Cartilla que había permanecido sumergida tras dos siglos de historia y que hoy
tenemos como símbolo de una ilusión que se ahogó en las urgencias lloradas
de un maestro público. Registro que atraviesa la historia, testimonio
irrefragable de la ilusión intelectual de un maestro cuya huella se perdió en la
historia, dejándonos tan sólo su escritura, registro paradójico de su vida y de su
condición de maestro de escuela; escritura desde la cual nos enseña, a su
manera, las cuatro operaciones de cuentaguarismo, escritura que nos describe a
la vez, la condiciones del surgimiento de un sujeto en el panorama cultural de
finales del siglo XVIII.
La historia del maestro es, pues, la historia de una paradoja permanente que ha
marcado el discurso pedagógico en nuestro país. Desde sus inicios hacia la
segunda mitad del siglo XVIII, el maestro en Colombia ha sido dibujado por el
poder estatal como la figura cultural por excelencia, como el intermediario
privilegiado entre sus políticas educativas y los fines sociales de la educación,
como el sujeto digno de la mayor consideración social, como el símbolo de la
virtud y el ejemplo. Dibujo caricaturesco que se ha esmerado en pulir desde
hace ya dos siglos para superponer a la figura escuálida, mendicante, anónima,
marginada, a veces indolente, de un sujeto cuya primera huella en la historia
tiene la forma de una súplica por un “socorro de limosna con qué subvenir a
sus urgencias y a las de su dilatada familia, con qué mantenerse de vestido y
demás alimentos para el cuerpo”. Las finas líneas con que el poder ha
delineado desde el discurso al maestro, contrastan notablemente con la rudeza
de la miseria que ha marcado el cuerpo y aun el espíritu del maestro de
escuela.
Armado con los rudimentos de un saber sobre las primeras letras y las cuatro
operaciones del cuentaguarismo, un novedoso personaje, hace ya más de dos
siglos, se lanzó por villas y ciudades a derrotar su miseria con la esperanza de
un pan, una vela o un huevo semanal, trueque que recibía de sus discípulos a
cambio de su exiguo saber. Mercader de saber, no bien traspasa el umbral de lo
público, cuando ya es objeto de disímiles miradas: de aceptación y acogida
entre la población; de rechazo y persecución por parte de autoridades civiles y
eclesiásticas. Marcado por esta contradicción, pronto se ve atrapado por la red
del poder, y de sujeto libre, pasó a ser mendigo de un salario.

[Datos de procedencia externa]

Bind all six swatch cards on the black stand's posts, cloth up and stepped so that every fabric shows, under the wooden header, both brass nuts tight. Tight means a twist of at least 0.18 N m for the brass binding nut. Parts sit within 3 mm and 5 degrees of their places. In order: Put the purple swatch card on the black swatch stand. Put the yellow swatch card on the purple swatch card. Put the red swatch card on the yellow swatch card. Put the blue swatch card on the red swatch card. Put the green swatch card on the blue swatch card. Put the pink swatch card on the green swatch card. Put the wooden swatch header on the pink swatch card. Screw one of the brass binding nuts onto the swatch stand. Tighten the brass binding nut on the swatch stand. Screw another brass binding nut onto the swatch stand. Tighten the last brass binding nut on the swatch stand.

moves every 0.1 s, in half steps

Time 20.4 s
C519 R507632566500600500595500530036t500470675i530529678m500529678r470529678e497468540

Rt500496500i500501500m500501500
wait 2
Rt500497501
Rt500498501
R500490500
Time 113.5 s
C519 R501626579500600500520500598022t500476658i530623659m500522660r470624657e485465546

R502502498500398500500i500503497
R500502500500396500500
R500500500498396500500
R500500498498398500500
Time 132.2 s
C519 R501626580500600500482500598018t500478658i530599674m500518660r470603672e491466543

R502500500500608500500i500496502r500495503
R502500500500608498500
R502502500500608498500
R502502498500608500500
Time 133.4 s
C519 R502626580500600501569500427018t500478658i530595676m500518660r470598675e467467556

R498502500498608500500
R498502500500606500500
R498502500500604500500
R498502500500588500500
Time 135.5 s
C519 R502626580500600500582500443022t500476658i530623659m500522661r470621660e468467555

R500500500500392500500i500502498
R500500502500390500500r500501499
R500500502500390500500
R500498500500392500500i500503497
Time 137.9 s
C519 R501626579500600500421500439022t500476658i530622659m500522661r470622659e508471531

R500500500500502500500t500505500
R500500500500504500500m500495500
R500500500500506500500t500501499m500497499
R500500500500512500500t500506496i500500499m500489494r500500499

Visto así, el oficio de maestro sería un oficio pasajero si no existiese ese doble
mecanismo para mantener sujetos en la enseñanza: la vocación y la ilusión
intelectual. Es el caso de algunos que imposibilitados o no tan ambiciosos para
pensar en otro destino, interiorizando cierta ética de la resignación, recurren a
la vocación para dignificar su destino.
La ilusión del maestro como intelectual, surge entonces en ese choque, en ese
enfrentamiento entre las condiciones de miseria, las urgencias lloradas, las
súplicas por una “gratificación graciosa”, y la figura idealizada del maestro que
promueve el Estado. Ilusión que se imprime como signo congénito en el maestro
como lo demuestran estas palabras del ministro Jovellanos, cuando se preguntaba
hace dos siglos:
Hoy, dos siglos después, podemos afirmar, parodiando a Jovenallos: “¿Y dónde
están los futuros maestros? En todas partes donde haya un hombre o mujer
medianamente inteligente, honrado y que tenga humanidad y patriotismo. Si hay
buenos textos escolares, televisión, videos, internet, ¿para qué maestros?